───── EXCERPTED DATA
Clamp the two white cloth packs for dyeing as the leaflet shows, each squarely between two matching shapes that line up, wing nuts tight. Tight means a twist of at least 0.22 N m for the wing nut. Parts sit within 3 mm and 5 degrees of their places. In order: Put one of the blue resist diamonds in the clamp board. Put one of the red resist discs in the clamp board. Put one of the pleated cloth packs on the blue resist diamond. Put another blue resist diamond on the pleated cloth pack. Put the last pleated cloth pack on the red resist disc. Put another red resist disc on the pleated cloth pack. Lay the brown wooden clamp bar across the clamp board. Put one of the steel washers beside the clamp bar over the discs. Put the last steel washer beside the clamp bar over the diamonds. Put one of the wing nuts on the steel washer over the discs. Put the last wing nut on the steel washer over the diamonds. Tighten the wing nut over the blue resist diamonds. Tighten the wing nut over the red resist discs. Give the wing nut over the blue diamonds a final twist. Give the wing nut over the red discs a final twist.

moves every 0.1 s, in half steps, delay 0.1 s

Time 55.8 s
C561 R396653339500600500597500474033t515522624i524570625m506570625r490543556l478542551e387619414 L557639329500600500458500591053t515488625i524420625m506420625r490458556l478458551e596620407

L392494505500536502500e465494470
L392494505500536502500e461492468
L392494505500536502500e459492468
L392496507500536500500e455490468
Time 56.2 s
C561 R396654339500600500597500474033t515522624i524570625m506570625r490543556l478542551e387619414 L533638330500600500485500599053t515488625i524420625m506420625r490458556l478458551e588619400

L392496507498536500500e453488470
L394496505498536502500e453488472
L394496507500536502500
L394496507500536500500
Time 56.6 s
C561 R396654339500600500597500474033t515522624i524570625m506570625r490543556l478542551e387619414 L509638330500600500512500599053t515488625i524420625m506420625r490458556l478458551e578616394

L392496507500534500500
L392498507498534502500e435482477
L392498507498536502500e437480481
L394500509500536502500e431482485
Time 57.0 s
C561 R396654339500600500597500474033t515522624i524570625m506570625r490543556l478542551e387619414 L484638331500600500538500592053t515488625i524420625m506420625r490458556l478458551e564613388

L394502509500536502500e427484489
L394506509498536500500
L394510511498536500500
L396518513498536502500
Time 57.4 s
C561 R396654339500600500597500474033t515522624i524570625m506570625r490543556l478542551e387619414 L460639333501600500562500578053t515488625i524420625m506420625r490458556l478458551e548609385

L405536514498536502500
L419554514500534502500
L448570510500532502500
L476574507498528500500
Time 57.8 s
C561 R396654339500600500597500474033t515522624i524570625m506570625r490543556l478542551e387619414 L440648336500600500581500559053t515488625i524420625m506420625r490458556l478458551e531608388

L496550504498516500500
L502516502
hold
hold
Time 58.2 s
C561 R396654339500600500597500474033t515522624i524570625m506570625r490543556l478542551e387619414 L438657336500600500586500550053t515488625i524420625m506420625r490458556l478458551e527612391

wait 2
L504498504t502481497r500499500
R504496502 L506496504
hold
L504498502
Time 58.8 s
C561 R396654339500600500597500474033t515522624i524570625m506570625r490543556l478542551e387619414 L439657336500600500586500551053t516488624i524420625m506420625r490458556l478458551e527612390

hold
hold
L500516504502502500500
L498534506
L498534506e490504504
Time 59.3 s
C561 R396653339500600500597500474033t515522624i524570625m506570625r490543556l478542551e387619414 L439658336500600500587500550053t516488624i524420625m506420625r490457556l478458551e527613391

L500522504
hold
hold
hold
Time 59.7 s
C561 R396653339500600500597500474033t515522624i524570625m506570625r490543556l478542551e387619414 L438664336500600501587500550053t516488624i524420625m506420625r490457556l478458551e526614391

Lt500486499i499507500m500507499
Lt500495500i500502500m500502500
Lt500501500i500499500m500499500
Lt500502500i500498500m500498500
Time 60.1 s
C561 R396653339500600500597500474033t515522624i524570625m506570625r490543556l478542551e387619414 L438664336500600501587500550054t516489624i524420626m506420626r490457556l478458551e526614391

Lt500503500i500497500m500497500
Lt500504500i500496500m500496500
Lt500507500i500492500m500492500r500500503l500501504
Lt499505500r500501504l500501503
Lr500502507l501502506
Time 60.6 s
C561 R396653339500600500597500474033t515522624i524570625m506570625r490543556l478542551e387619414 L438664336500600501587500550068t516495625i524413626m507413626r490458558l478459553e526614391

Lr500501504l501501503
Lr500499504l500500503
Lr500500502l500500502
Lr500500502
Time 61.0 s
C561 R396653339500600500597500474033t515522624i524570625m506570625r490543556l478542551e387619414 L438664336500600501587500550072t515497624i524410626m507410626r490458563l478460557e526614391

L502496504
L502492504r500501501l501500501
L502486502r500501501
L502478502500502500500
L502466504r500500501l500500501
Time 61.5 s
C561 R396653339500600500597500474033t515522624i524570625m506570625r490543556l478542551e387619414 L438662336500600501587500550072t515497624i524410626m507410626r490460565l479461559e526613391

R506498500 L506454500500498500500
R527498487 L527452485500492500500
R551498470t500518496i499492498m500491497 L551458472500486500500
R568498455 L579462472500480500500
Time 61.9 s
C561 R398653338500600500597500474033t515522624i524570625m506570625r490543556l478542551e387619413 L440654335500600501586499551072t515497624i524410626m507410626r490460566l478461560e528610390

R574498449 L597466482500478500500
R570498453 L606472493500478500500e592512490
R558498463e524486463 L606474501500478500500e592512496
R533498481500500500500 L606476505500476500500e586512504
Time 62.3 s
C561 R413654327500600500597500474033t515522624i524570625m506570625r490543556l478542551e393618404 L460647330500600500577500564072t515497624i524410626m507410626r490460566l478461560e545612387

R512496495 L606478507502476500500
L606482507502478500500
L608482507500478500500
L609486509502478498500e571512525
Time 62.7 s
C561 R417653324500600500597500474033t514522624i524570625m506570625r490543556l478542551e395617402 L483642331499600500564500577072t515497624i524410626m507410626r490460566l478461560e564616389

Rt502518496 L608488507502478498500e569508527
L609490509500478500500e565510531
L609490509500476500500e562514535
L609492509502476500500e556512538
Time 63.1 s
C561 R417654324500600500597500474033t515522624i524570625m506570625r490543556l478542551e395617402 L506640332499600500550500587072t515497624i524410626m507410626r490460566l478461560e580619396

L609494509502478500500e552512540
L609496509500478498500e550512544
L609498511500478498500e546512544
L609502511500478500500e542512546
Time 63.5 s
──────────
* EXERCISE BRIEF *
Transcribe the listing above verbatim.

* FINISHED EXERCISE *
Clamp the two white cloth packs for dyeing as the leaflet shows, each squarely between two matching shapes that line up, wing nuts tight. Tight means a twist of at least 0.22 N m for the wing nut. Parts sit within 3 mm and 5 degrees of their places. In order: Put one of the blue resist diamonds in the clamp board. Put one of the red resist discs in the clamp board. Put one of the pleated cloth packs on the blue resist diamond. Put another blue resist diamond on the pleated cloth pack. Put the last pleated cloth pack on the red resist disc. Put another red resist disc on the pleated cloth pack. Lay the brown wooden clamp bar across the clamp board. Put one of the steel washers beside the clamp bar over the discs. Put the last steel washer beside the clamp bar over the diamonds. Put one of the wing nuts on the steel washer over the discs. Put the last wing nut on the steel washer over the diamonds. Tighten the wing nut over the blue resist diamonds. Tighten the wing nut over the red resist discs. Give the wing nut over the blue diamonds a final twist. Give the wing nut over the red discs a final twist.

moves every 0.1 s, in half steps, delay 0.1 s

Time 55.8 s
C561 R396653339500600500597500474033t515522624i524570625m506570625r490543556l478542551e387619414 L557639329500600500458500591053t515488625i524420625m506420625r490458556l478458551e596620407

L392494505500536502500e465494470
L392494505500536502500e461492468
L392494505500536502500e459492468
L392496507500536500500e455490468
Time 56.2 s
C561 R396654339500600500597500474033t515522624i524570625m506570625r490543556l478542551e387619414 L533638330500600500485500599053t515488625i524420625m506420625r490458556l478458551e588619400

L392496507498536500500e453488470
L394496505498536502500e453488472
L394496507500536502500
L394496507500536500500
Time 56.6 s
C561 R396654339500600500597500474033t515522624i524570625m506570625r490543556l478542551e387619414 L509638330500600500512500599053t515488625i524420625m506420625r490458556l478458551e578616394

L392496507500534500500
L392498507498534502500e435482477
L392498507498536502500e437480481
L394500509500536502500e431482485
Time 57.0 s
C561 R396654339500600500597500474033t515522624i524570625m506570625r490543556l478542551e387619414 L484638331500600500538500592053t515488625i524420625m506420625r490458556l478458551e564613388

L394502509500536502500e427484489
L394506509498536500500
L394510511498536500500
L396518513498536502500
Time 57.4 s
C561 R396654339500600500597500474033t515522624i524570625m506570625r490543556l478542551e387619414 L460639333501600500562500578053t515488625i524420625m506420625r490458556l478458551e548609385

L405536514498536502500
L419554514500534502500
L448570510500532502500
L476574507498528500500
Time 57.8 s
C561 R396654339500600500597500474033t515522624i524570625m506570625r490543556l478542551e387619414 L440648336500600500581500559053t515488625i524420625m506420625r490458556l478458551e531608388

L496550504498516500500
L502516502
hold
hold
Time 58.2 s
C561 R396654339500600500597500474033t515522624i524570625m506570625r490543556l478542551e387619414 L438657336500600500586500550053t515488625i524420625m506420625r490458556l478458551e527612391

wait 2
L504498504t502481497r500499500
R504496502 L506496504
hold
L504498502
Time 58.8 s
C561 R396654339500600500597500474033t515522624i524570625m506570625r490543556l478542551e387619414 L439657336500600500586500551053t516488624i524420625m506420625r490458556l478458551e527612390

hold
hold
L500516504502502500500
L498534506
L498534506e490504504
Time 59.3 s
C561 R396653339500600500597500474033t515522624i524570625m506570625r490543556l478542551e387619414 L439658336500600500587500550053t516488624i524420625m506420625r490457556l478458551e527613391

L500522504
hold
hold
hold
Time 59.7 s
C561 R396653339500600500597500474033t515522624i524570625m506570625r490543556l478542551e387619414 L438664336500600501587500550053t516488624i524420625m506420625r490457556l478458551e526614391

Lt500486499i499507500m500507499
Lt500495500i500502500m500502500
Lt500501500i500499500m500499500
Lt500502500i500498500m500498500
Time 60.1 s
C561 R396653339500600500597500474033t515522624i524570625m506570625r490543556l478542551e387619414 L438664336500600501587500550054t516489624i524420626m506420626r490457556l478458551e526614391

Lt500503500i500497500m500497500
Lt500504500i500496500m500496500
Lt500507500i500492500m500492500r500500503l500501504
Lt499505500r500501504l500501503
Lr500502507l501502506
Time 60.6 s
C561 R396653339500600500597500474033t515522624i524570625m506570625r490543556l478542551e387619414 L438664336500600501587500550068t516495625i524413626m507413626r490458558l478459553e526614391

Lr500501504l501501503
Lr500499504l500500503
Lr500500502l500500502
Lr500500502
Time 61.0 s
C561 R396653339500600500597500474033t515522624i524570625m506570625r490543556l478542551e387619414 L438664336500600501587500550072t515497624i524410626m507410626r490458563l478460557e526614391

L502496504
L502492504r500501501l501500501
L502486502r500501501
L502478502500502500500
L502466504r500500501l500500501
Time 61.5 s
C561 R396653339500600500597500474033t515522624i524570625m506570625r490543556l478542551e387619414 L438662336500600501587500550072t515497624i524410626m507410626r490460565l479461559e526613391

R506498500 L506454500500498500500
R527498487 L527452485500492500500
R551498470t500518496i499492498m500491497 L551458472500486500500
R568498455 L579462472500480500500
Time 61.9 s
C561 R398653338500600500597500474033t515522624i524570625m506570625r490543556l478542551e387619413 L440654335500600501586499551072t515497624i524410626m507410626r490460566l478461560e528610390

R574498449 L597466482500478500500
R570498453 L606472493500478500500e592512490
R558498463e524486463 L606474501500478500500e592512496
R533498481500500500500 L606476505500476500500e586512504
Time 62.3 s
C561 R413654327500600500597500474033t515522624i524570625m506570625r490543556l478542551e393618404 L460647330500600500577500564072t515497624i524410626m507410626r490460566l478461560e545612387

R512496495 L606478507502476500500
L606482507502478500500
L608482507500478500500
L609486509502478498500e571512525
Time 62.7 s
C561 R417653324500600500597500474033t514522624i524570625m506570625r490543556l478542551e395617402 L483642331499600500564500577072t515497624i524410626m507410626r490460566l478461560e564616389

Rt502518496 L608488507502478498500e569508527
L609490509500478500500e565510531
L609490509500476500500e562514535
L609492509502476500500e556512538
Time 63.1 s
C561 R417654324500600500597500474033t515522624i524570625m506570625r490543556l478542551e395617402 L506640332499600500550500587072t515497624i524410626m507410626r490460566l478461560e580619396

L609494509502478500500e552512540
L609496509500478498500e550512544
L609498511500478498500e546512544
L609502511500478500500e542512546
Time 63.5 s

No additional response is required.